CREATE DATABASE stackoverflow
以下时间为位于 eu-west-2
的 96 GiB、24 vCPU ClickHouse Cloud 集群的时间。数据集位于 eu-west-3
。
Posts
CREATE TABLE stackoverflow.posts
(
`Id` Int32 CODEC(Delta(4), ZSTD(1)),
`PostTypeId` Enum8('Question' = 1, 'Answer' = 2, 'Wiki' = 3, 'TagWikiExcerpt' = 4, 'TagWiki' = 5, 'ModeratorNomination' = 6, 'WikiPlaceholder' = 7, 'PrivilegeWiki' = 8),
`AcceptedAnswerId` UInt32,
`CreationDate` DateTime64(3, 'UTC'),
`Score` Int32,
`ViewCount` UInt32 CODEC(Delta(4), ZSTD(1)),
`Body` String,
`OwnerUserId` Int32,
`OwnerDisplayName` String,
`LastEditorUserId` Int32,
`LastEditorDisplayName` String,
`LastEditDate` DateTime64(3, 'UTC') CODEC(Delta(8), ZSTD(1)),
`LastActivityDate` DateTime64(3, 'UTC'),
`Title` String,
`Tags` String,
`AnswerCount` UInt16 CODEC(Delta(2), ZSTD(1)),
`CommentCount` UInt8,
`FavoriteCount` UInt8,
`ContentLicense` LowCardinality(String),
`ParentId` String,
`CommunityOwnedDate` DateTime64(3, 'UTC'),
`ClosedDate` DateTime64(3, 'UTC')
)
ENGINE = MergeTree
PARTITION BY toYear(CreationDate)
ORDER BY (PostTypeId, toDate(CreationDate), CreationDate)

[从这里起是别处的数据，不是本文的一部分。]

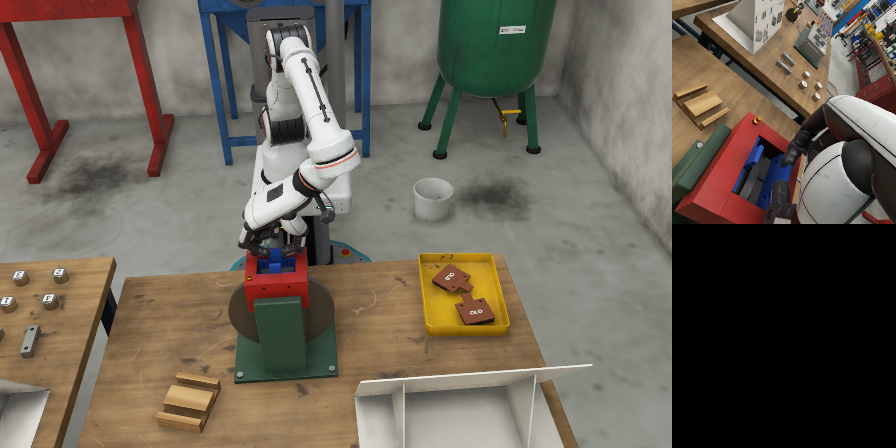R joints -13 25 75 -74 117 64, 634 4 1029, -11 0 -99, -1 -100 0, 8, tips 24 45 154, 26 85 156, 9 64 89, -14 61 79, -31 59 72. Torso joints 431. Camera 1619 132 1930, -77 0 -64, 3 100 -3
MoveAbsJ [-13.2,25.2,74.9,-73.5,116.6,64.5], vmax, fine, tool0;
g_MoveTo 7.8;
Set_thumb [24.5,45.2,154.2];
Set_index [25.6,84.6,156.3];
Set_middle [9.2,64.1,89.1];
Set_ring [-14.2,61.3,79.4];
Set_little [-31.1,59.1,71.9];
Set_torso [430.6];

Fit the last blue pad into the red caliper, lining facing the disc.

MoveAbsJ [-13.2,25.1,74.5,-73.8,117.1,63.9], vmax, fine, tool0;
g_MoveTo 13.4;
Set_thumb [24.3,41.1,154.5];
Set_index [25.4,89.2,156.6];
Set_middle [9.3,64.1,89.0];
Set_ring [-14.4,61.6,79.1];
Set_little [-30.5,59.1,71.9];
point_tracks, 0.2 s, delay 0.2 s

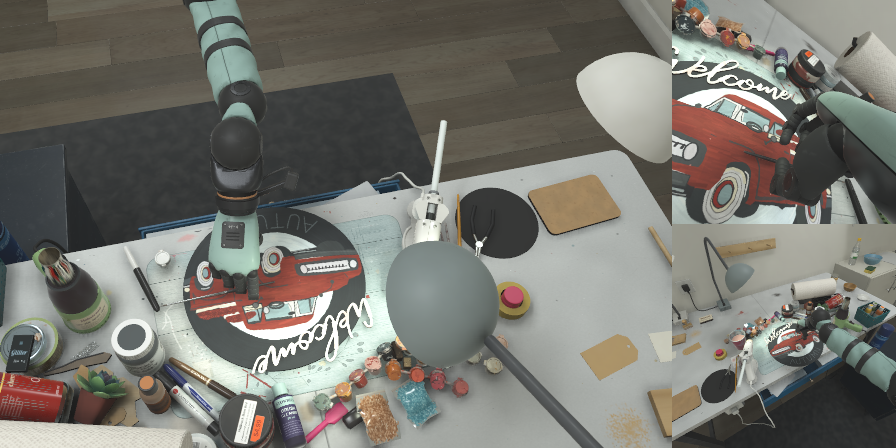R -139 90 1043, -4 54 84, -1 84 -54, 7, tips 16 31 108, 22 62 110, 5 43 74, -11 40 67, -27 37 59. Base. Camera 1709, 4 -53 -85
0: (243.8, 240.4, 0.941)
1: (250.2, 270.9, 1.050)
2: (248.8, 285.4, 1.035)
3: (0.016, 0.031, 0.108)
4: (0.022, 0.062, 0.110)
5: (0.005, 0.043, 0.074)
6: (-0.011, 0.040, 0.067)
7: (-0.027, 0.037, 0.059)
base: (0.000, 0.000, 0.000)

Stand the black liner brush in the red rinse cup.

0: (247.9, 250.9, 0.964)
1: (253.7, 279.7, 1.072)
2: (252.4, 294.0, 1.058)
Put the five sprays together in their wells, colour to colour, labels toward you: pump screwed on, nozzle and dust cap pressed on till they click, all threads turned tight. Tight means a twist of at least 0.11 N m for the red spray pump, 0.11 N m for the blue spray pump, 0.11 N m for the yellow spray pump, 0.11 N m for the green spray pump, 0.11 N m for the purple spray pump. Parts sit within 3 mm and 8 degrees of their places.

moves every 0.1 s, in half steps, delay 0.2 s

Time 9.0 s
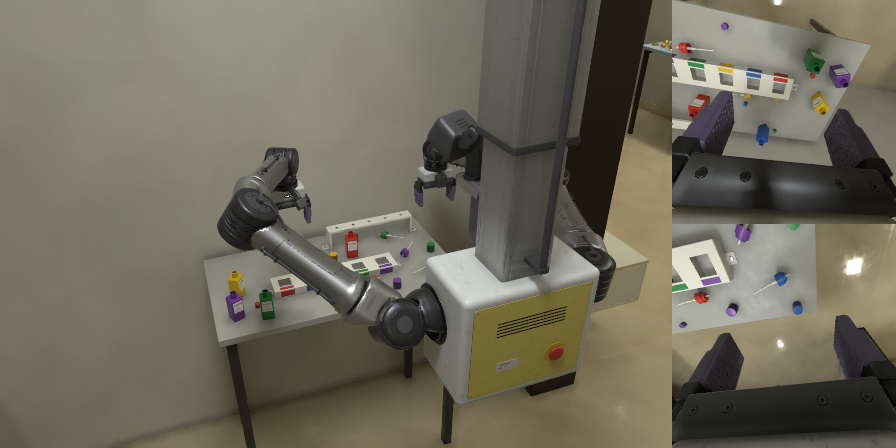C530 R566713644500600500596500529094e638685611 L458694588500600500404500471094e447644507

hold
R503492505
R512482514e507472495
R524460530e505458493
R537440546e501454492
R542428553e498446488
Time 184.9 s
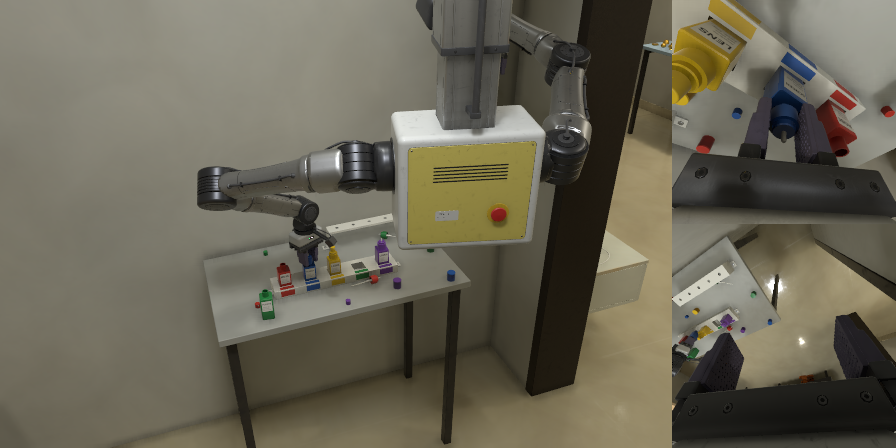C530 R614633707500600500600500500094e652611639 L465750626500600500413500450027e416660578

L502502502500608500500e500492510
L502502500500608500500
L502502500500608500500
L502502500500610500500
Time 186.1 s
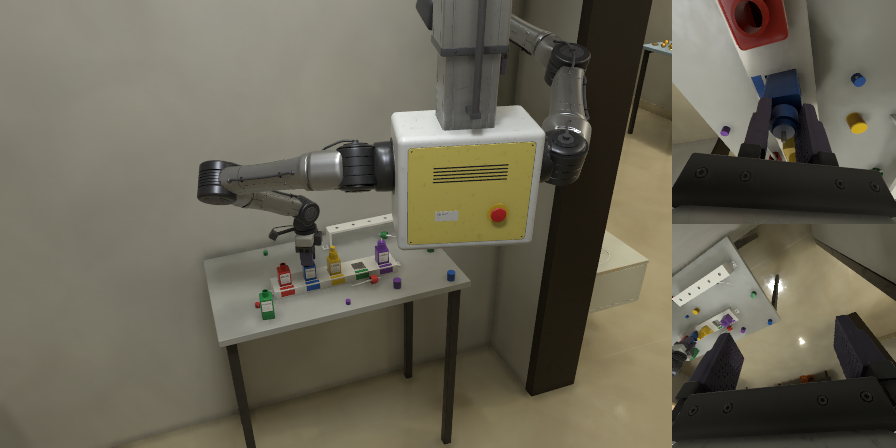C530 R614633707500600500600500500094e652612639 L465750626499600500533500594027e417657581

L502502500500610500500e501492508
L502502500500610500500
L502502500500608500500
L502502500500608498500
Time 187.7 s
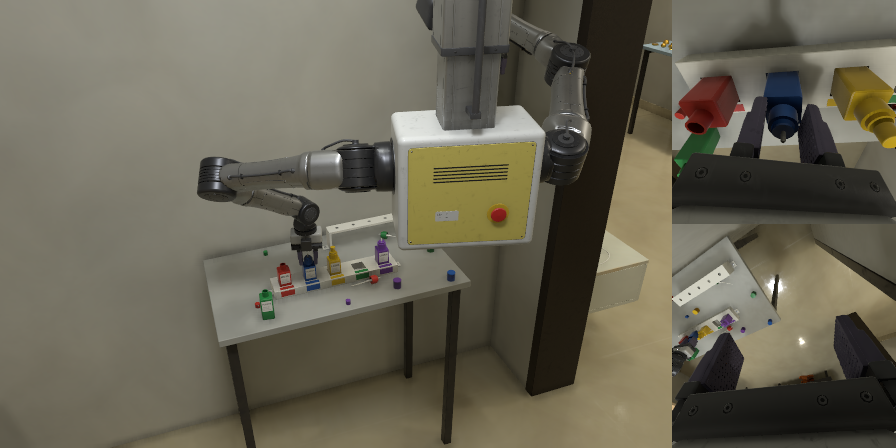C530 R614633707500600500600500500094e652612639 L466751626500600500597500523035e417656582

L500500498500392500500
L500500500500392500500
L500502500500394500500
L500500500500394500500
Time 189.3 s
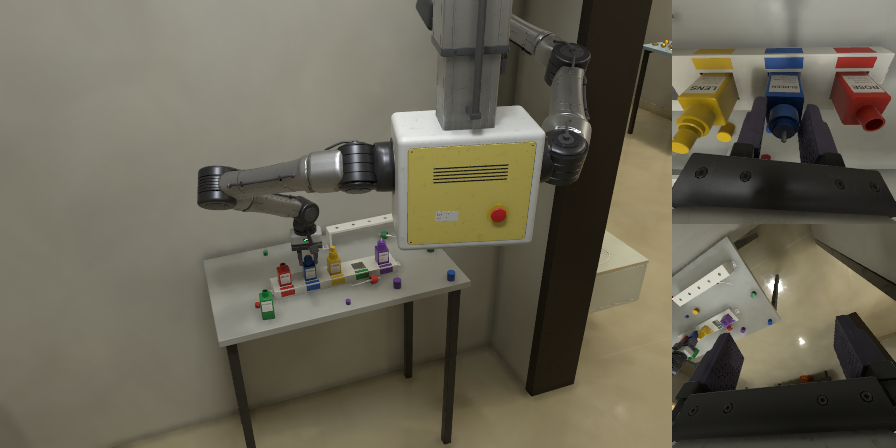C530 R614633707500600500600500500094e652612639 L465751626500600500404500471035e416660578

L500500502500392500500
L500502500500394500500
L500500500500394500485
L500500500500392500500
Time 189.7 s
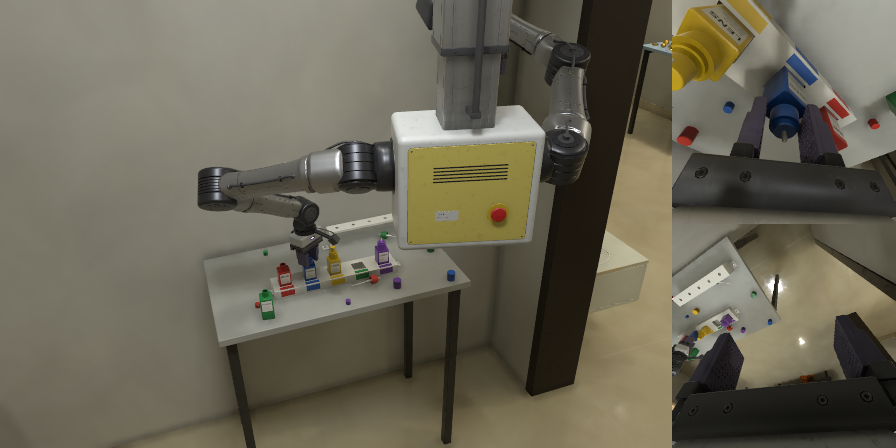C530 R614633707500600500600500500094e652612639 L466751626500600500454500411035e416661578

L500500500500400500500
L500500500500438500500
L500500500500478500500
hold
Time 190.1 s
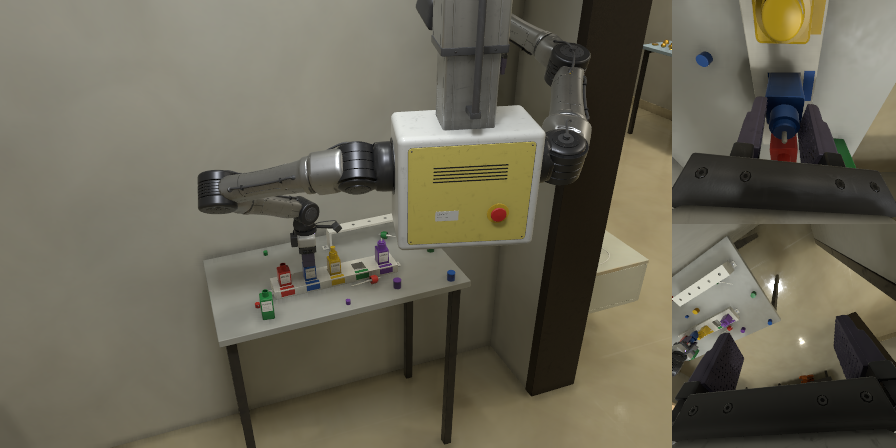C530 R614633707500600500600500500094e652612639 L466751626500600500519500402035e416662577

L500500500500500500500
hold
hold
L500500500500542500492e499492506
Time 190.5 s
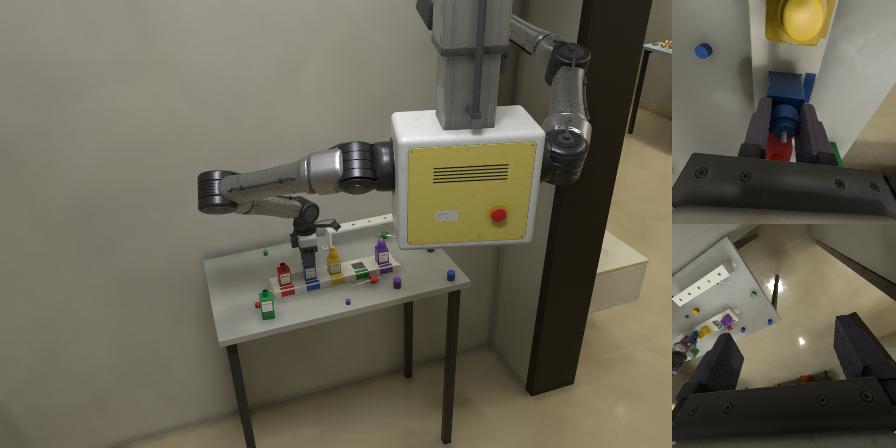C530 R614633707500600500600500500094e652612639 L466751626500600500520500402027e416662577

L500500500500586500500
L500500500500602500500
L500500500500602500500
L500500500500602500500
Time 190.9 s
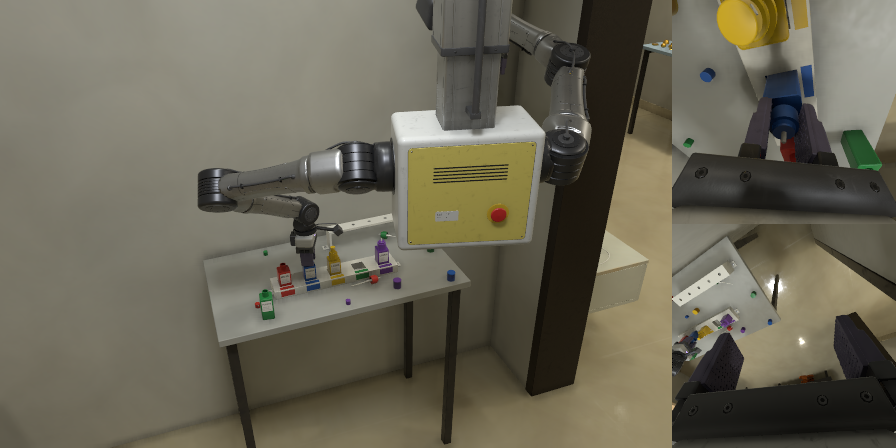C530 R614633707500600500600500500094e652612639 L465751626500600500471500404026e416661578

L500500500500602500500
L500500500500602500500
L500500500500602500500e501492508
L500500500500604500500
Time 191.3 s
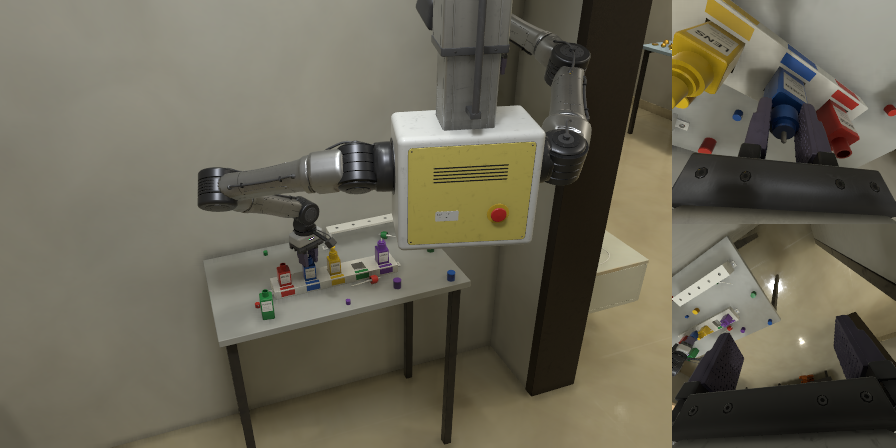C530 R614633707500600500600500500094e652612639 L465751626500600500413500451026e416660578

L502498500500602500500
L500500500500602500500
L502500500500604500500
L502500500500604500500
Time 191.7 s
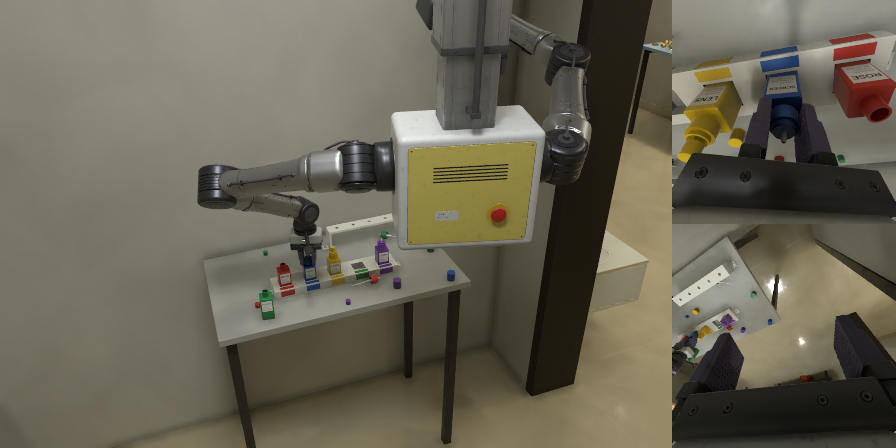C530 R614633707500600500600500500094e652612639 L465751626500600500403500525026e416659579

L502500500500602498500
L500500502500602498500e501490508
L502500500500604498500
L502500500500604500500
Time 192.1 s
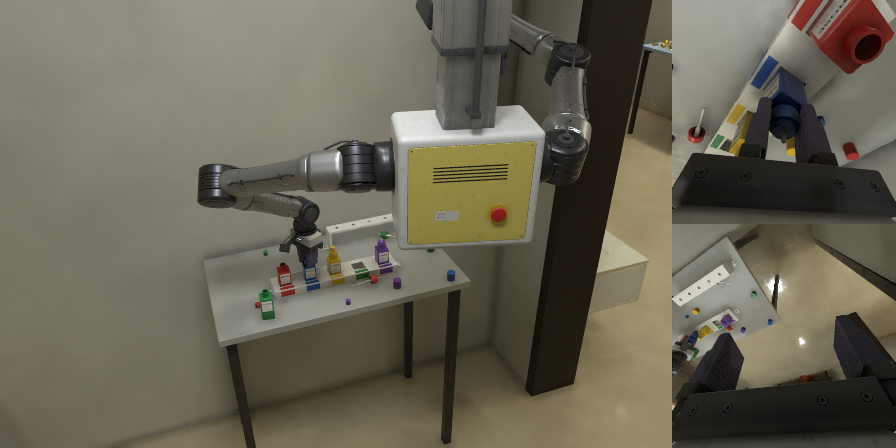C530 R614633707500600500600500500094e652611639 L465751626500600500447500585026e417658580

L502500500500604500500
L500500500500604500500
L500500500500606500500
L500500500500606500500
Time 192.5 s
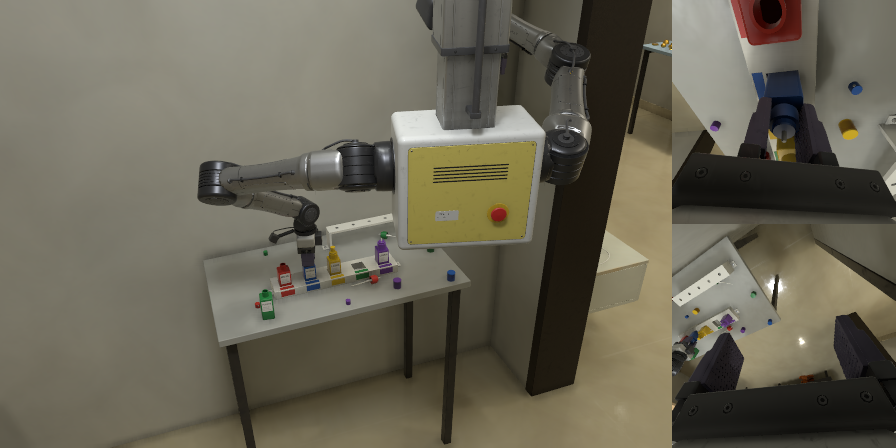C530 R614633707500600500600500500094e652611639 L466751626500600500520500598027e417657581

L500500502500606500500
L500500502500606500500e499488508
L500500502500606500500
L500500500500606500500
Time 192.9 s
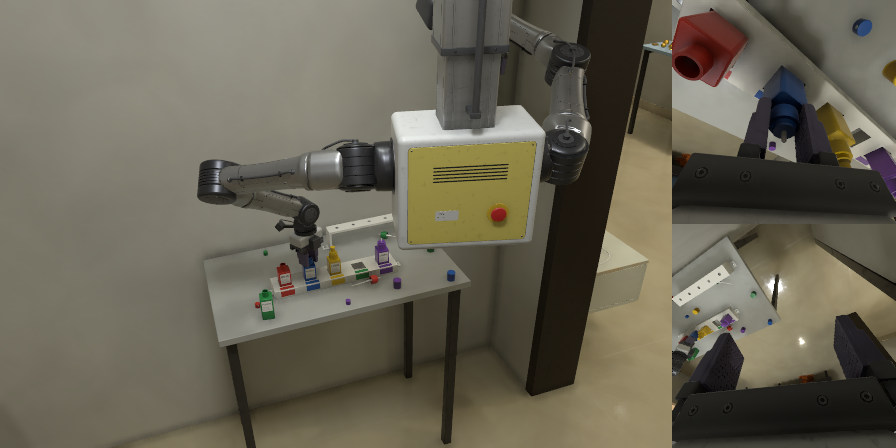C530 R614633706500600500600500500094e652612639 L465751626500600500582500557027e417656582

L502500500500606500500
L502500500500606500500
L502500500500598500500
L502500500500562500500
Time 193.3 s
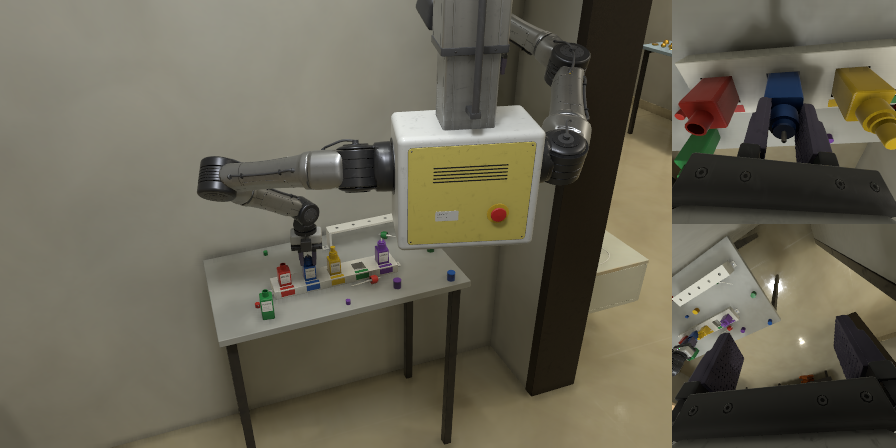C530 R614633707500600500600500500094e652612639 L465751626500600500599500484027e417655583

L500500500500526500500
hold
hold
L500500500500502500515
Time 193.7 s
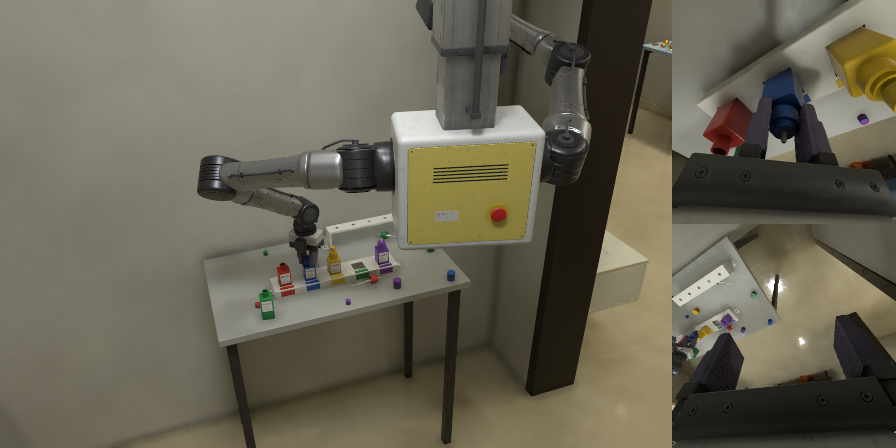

INSERT INTO stackoverflow.posts SELECT * FROM s3('https://datasets-documentation.s3.eu-west-3.amazonaws.com/stackoverflow/parquet/posts/*.parquet')
0 rows in set. Elapsed: 265.466 sec. Processed 59.82 million rows, 38.07 GB (225.34 thousand rows/s., 143.42 MB/s.)
帖子也可以按年份提供,例如 https://datasets-documentation.s3.eu-west-3.amazonaws.com/stackoverflow/parquet/posts/2020.parquet
Votes
CREATE TABLE stackoverflow.votes
(
`Id` UInt32,
`PostId` Int32,
`VoteTypeId` UInt8,
`CreationDate` DateTime64(3, 'UTC'),
`UserId` Int32,
`BountyAmount` UInt8
)
ENGINE = MergeTree
ORDER BY (VoteTypeId, CreationDate, PostId, UserId)
INSERT INTO stackoverflow.votes SELECT * FROM s3('https://datasets-documentation.s3.eu-west-3.amazonaws.com/stackoverflow/parquet/votes/*.parquet')
0 rows in set. Elapsed: 21.605 sec. Processed 238.98 million rows, 2.13 GB (11.06 million rows/s., 98.46 MB/s.)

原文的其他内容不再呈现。